An emergency department nurse at Stevenage’s Lister Hospital has taken to social media to ask people to ‘have faith in the staff despite the NHS crisis’ – after a rise in patient numbers.

Nationally, there has been an unexplained rise in the number of acutely unwell patients being brought into A&E who are admitted to hospital.

Between 2009/10 and 2014/15, emergency admissions across the country rose by 18 per cent, with A&E attendances rising by nine per cent over the same period.

Currently, about 300 people are seen in the emergency department at Lister every day, and about 130 people are seen daily at the urgent care centre at the QEII in Welwyn Garden City. This represents a rise of almost 20 per cent for the East and North Herts NHS Trust – which runs the two hospitals – since 2011/12.

A Lister emergency department nurse, who wished to remain anonymous in the Comet, had finished a stressful night shift and was lying in bed unable to sleep when she decided to make a post on Facebook.

She wrote: “Sometimes I’m embarrassed to be a nurse.

“I’m embarrassed your relative is complaining to me that you have been waiting up to seven hours to be seen by a doctor.

“I’m embarrassed I said I would get you a cup of tea but was caught up in an emergency.

I’m embarrassed you were left on the commode longer than needed because I was next door while my other patient was having a seizure.

“I’m embarrassed there’s no beds in the hospital and as your mother took her last breath she had to listen to the drunk person shouting abuse in the next cubicle.

“I’m embarrassed I don’t have time to care as much as I should.

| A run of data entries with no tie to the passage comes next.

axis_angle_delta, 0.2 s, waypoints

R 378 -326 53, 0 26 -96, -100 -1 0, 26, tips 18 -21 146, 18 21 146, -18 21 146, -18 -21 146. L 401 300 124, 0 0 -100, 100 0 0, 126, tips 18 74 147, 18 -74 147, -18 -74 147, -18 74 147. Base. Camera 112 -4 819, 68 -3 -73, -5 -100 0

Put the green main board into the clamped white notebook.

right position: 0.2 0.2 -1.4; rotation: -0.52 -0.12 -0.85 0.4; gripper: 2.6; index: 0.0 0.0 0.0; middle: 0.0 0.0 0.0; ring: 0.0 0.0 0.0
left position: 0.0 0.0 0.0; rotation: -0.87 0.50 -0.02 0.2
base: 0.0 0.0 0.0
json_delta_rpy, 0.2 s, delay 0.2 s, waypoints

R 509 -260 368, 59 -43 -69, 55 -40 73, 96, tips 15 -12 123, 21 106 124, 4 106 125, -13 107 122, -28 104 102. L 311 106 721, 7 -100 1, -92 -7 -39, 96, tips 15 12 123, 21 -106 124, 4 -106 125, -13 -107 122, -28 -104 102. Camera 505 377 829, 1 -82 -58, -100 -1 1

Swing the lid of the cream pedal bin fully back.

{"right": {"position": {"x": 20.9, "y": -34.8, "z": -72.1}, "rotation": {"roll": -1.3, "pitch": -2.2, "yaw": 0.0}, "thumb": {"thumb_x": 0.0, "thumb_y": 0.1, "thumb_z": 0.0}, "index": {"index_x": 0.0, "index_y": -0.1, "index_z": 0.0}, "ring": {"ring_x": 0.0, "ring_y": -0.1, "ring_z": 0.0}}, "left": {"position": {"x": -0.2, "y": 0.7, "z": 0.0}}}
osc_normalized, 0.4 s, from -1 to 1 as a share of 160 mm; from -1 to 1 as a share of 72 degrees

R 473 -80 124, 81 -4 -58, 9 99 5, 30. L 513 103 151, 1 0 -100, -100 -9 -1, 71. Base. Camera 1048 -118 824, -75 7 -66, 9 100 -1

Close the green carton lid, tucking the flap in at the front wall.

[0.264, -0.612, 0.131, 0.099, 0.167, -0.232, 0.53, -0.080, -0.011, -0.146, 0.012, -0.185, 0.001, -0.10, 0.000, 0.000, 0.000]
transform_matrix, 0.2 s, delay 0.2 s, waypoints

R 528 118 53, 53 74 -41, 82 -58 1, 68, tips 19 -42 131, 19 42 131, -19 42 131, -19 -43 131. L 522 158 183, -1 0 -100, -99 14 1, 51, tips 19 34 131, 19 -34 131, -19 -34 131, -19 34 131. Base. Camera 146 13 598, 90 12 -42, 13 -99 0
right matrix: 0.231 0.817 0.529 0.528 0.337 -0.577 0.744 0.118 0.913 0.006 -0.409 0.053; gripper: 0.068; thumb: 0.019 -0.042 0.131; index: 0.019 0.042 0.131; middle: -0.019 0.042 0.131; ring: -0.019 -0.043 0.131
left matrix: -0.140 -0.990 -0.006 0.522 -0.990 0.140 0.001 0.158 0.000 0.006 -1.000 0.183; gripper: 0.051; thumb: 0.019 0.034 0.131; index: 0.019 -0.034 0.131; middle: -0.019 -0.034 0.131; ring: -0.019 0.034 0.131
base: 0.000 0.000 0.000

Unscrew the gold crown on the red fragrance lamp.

“Nursing is a struggle of prioritisation everyday and no matter what we do we can’t please everyone. We do the best we can with the facilities and very little staff we have. “Please respect that we are busy 24/7. We don’t stop. We go out of our way to ensure your relatives are safe, even if that means missing our break. Please have faith in us despite the NHS crisis.”

The nurse said a large proportion of A&E patients are the elderly, people with mental health problems and people who are drunk.

She said: “The wait can be so long sometimes, but I can’t emphasise enough how much it’s not our fault.”

An NHS trust spokesman, who highlighted that £1.5 million has been spent on additional nursing staff for the Lister’s A&E service, said: “The challenge is for the whole health system, not just the NHS trust’s hospitals.

“Through the use of early interventions, primary, community and social care, colleagues are looking to reduce the number of patients who need to come to hospital, especially as emergencies.

“Work is underway to review and fine tune the trust’s emergency pathway to ensure patients are seen, treated and either admitted or discharged home more quickly than is the case currently, as well as different models of care that could see some medical patients treated on an ambulatory care basis rather than being admitted to a hospital bed.”

The public are urged to dial 111 and not 999, unless it is an emergency.